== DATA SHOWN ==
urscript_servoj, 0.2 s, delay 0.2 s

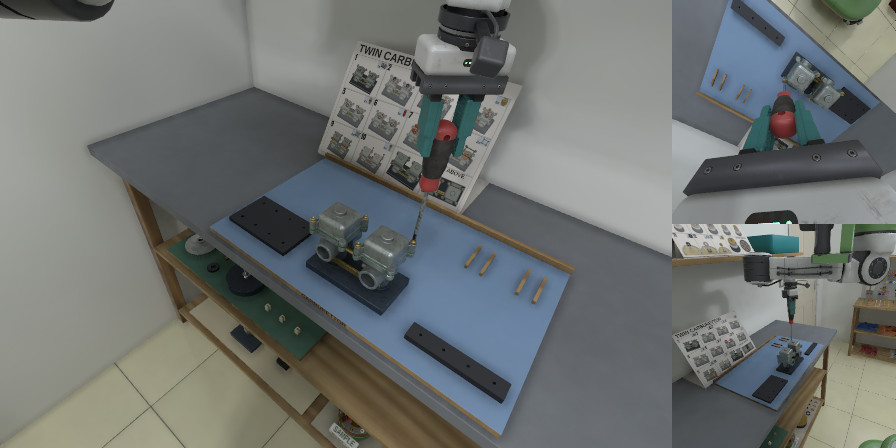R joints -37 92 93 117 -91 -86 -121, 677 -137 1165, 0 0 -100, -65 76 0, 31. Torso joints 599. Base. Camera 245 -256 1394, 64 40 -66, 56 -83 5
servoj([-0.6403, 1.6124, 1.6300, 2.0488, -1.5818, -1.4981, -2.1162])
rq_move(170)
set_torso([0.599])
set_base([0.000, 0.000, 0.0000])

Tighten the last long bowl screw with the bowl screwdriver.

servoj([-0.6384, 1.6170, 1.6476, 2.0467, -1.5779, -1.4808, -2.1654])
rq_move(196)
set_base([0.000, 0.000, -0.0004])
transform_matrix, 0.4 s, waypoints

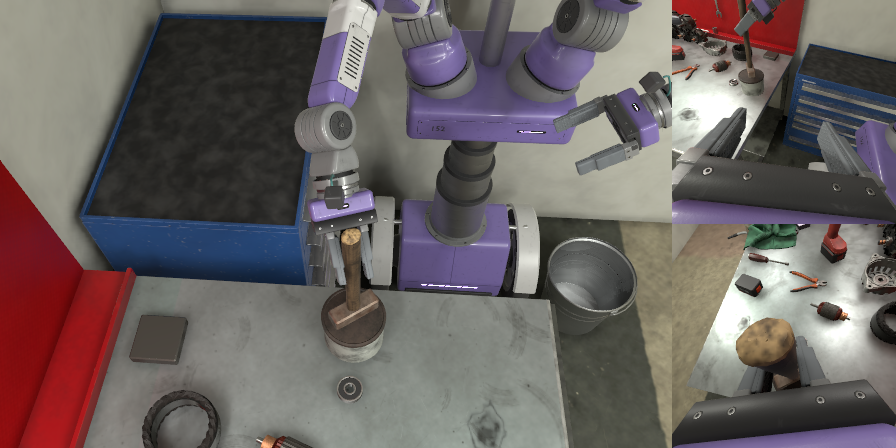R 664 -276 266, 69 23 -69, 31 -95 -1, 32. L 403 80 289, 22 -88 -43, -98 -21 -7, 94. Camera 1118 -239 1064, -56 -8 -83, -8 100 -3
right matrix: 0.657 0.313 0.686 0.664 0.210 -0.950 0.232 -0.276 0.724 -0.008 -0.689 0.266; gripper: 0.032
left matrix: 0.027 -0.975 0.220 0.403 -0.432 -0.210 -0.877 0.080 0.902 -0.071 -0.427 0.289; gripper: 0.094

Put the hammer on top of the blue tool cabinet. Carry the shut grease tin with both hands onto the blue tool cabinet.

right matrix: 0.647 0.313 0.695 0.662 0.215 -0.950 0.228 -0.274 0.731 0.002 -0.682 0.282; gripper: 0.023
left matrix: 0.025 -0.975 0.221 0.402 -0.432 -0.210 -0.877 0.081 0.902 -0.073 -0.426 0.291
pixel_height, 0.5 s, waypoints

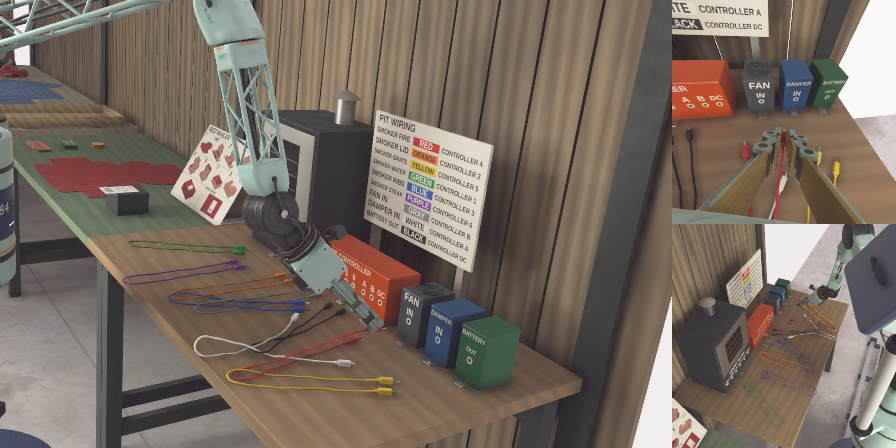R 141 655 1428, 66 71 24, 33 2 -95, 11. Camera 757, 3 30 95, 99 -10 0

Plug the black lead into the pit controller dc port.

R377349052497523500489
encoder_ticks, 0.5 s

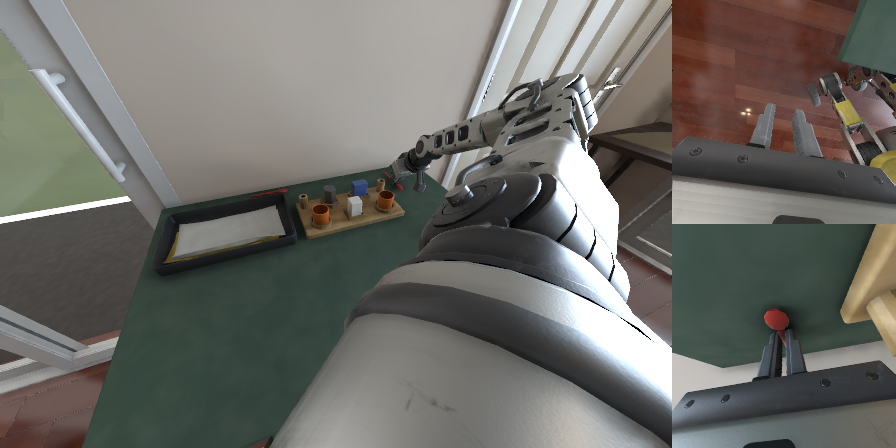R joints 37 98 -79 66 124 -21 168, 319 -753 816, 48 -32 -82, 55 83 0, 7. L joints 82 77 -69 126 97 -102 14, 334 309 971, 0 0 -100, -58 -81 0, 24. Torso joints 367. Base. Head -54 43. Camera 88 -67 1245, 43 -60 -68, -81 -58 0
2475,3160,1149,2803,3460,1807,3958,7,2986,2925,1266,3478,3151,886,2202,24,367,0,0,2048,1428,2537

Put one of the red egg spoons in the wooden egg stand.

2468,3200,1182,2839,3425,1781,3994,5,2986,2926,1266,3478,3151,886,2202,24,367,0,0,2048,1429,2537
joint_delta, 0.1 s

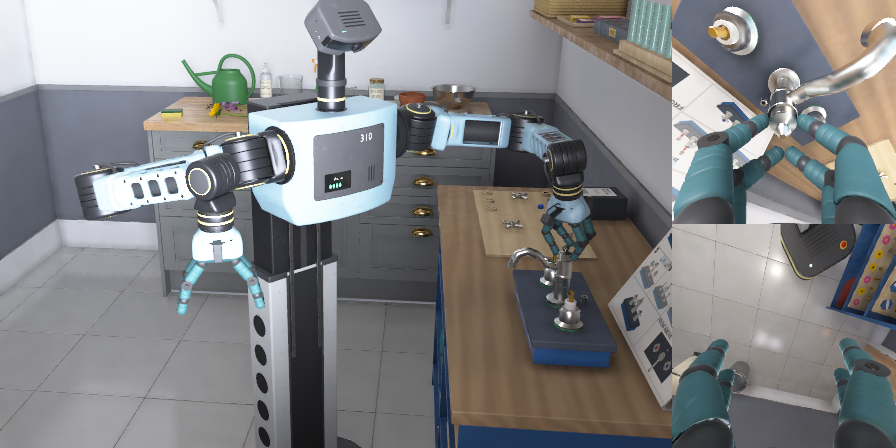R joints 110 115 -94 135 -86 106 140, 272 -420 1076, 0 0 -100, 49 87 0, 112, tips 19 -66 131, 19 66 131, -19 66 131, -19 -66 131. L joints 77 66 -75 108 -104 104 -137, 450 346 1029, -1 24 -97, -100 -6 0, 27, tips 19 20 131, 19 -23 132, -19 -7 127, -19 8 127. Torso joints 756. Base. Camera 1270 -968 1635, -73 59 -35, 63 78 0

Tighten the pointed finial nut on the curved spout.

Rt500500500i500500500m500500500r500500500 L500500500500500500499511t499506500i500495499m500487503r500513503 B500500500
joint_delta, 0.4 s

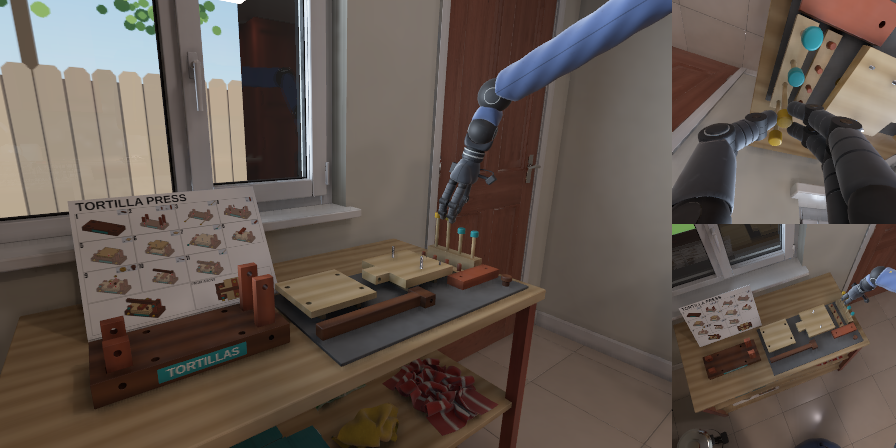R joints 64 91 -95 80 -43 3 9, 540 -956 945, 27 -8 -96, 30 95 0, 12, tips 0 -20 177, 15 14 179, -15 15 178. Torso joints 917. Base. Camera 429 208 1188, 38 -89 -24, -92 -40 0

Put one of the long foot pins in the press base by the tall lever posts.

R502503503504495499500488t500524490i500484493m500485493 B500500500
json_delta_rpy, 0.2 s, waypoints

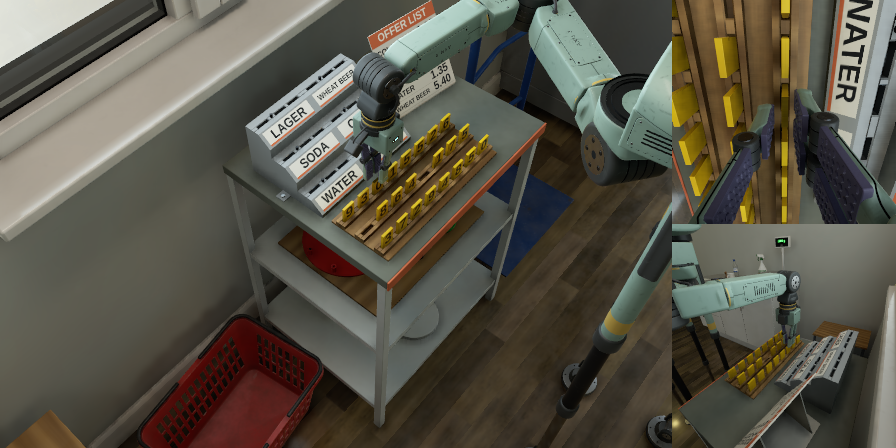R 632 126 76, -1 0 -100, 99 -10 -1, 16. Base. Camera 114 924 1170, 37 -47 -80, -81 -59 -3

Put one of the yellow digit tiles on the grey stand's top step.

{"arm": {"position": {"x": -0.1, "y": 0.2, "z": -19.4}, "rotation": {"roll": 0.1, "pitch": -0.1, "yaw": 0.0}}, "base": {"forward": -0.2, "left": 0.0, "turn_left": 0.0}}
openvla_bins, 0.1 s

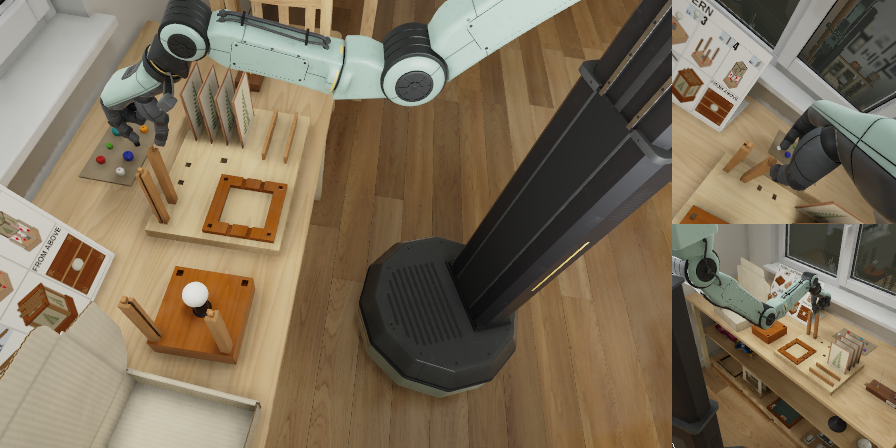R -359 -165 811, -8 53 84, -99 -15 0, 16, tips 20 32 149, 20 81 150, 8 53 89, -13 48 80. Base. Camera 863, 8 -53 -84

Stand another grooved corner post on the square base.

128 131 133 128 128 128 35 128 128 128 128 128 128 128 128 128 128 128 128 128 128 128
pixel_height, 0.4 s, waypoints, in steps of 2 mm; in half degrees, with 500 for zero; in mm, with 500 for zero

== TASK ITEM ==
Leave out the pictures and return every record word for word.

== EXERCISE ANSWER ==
urscript_servoj, 0.2 s, delay 0.2 s

R joints -37 92 93 117 -91 -86 -121, 677 -137 1165, 0 0 -100, -65 76 0, 31. Torso joints 599. Base. Camera 245 -256 1394, 64 40 -66, 56 -83 5
servoj([-0.6403, 1.6124, 1.6300, 2.0488, -1.5818, -1.4981, -2.1162])
rq_move(170)
set_torso([0.599])
set_base([0.000, 0.000, 0.0000])

Tighten the last long bowl screw with the bowl screwdriver.

servoj([-0.6384, 1.6170, 1.6476, 2.0467, -1.5779, -1.4808, -2.1654])
rq_move(196)
set_base([0.000, 0.000, -0.0004])
transform_matrix, 0.4 s, waypoints

R 664 -276 266, 69 23 -69, 31 -95 -1, 32. L 403 80 289, 22 -88 -43, -98 -21 -7, 94. Camera 1118 -239 1064, -56 -8 -83, -8 100 -3
right matrix: 0.657 0.313 0.686 0.664 0.210 -0.950 0.232 -0.276 0.724 -0.008 -0.689 0.266; gripper: 0.032
left matrix: 0.027 -0.975 0.220 0.403 -0.432 -0.210 -0.877 0.080 0.902 -0.071 -0.427 0.289; gripper: 0.094

Put the hammer on top of the blue tool cabinet. Carry the shut grease tin with both hands onto the blue tool cabinet.

right matrix: 0.647 0.313 0.695 0.662 0.215 -0.950 0.228 -0.274 0.731 0.002 -0.682 0.282; gripper: 0.023
left matrix: 0.025 -0.975 0.221 0.402 -0.432 -0.210 -0.877 0.081 0.902 -0.073 -0.426 0.291
pixel_height, 0.5 s, waypoints

R 141 655 1428, 66 71 24, 33 2 -95, 11. Camera 757, 3 30 95, 99 -10 0

Plug the black lead into the pit controller dc port.

R377349052497523500489
encoder_ticks, 0.5 s

R joints 37 98 -79 66 124 -21 168, 319 -753 816, 48 -32 -82, 55 83 0, 7. L joints 82 77 -69 126 97 -102 14, 334 309 971, 0 0 -100, -58 -81 0, 24. Torso joints 367. Base. Head -54 43. Camera 88 -67 1245, 43 -60 -68, -81 -58 0
2475,3160,1149,2803,3460,1807,3958,7,2986,2925,1266,3478,3151,886,2202,24,367,0,0,2048,1428,2537

Put one of the red egg spoons in the wooden egg stand.

2468,3200,1182,2839,3425,1781,3994,5,2986,2926,1266,3478,3151,886,2202,24,367,0,0,2048,1429,2537
joint_delta, 0.1 s

R joints 110 115 -94 135 -86 106 140, 272 -420 1076, 0 0 -100, 49 87 0, 112, tips 19 -66 131, 19 66 131, -19 66 131, -19 -66 131. L joints 77 66 -75 108 -104 104 -137, 450 346 1029, -1 24 -97, -100 -6 0, 27, tips 19 20 131, 19 -23 132, -19 -7 127, -19 8 127. Torso joints 756. Base. Camera 1270 -968 1635, -73 59 -35, 63 78 0

Tighten the pointed finial nut on the curved spout.

Rt500500500i500500500m500500500r500500500 L500500500500500500499511t499506500i500495499m500487503r500513503 B500500500
joint_delta, 0.4 s

R joints 64 91 -95 80 -43 3 9, 540 -956 945, 27 -8 -96, 30 95 0, 12, tips 0 -20 177, 15 14 179, -15 15 178. Torso joints 917. Base. Camera 429 208 1188, 38 -89 -24, -92 -40 0

Put one of the long foot pins in the press base by the tall lever posts.

R502503503504495499500488t500524490i500484493m500485493 B500500500
json_delta_rpy, 0.2 s, waypoints

R 632 126 76, -1 0 -100, 99 -10 -1, 16. Base. Camera 114 924 1170, 37 -47 -80, -81 -59 -3

Put one of the yellow digit tiles on the grey stand's top step.

{"arm": {"position": {"x": -0.1, "y": 0.2, "z": -19.4}, "rotation": {"roll": 0.1, "pitch": -0.1, "yaw": 0.0}}, "base": {"forward": -0.2, "left": 0.0, "turn_left": 0.0}}
openvla_bins, 0.1 s

R -359 -165 811, -8 53 84, -99 -15 0, 16, tips 20 32 149, 20 81 150, 8 53 89, -13 48 80. Base. Camera 863, 8 -53 -84

Stand another grooved corner post on the square base.

128 131 133 128 128 128 35 128 128 128 128 128 128 128 128 128 128 128 128 128 128 128
pixel_height, 0.4 s, waypoints, in steps of 2 mm; in half degrees, with 500 for zero; in mm, with 500 for zero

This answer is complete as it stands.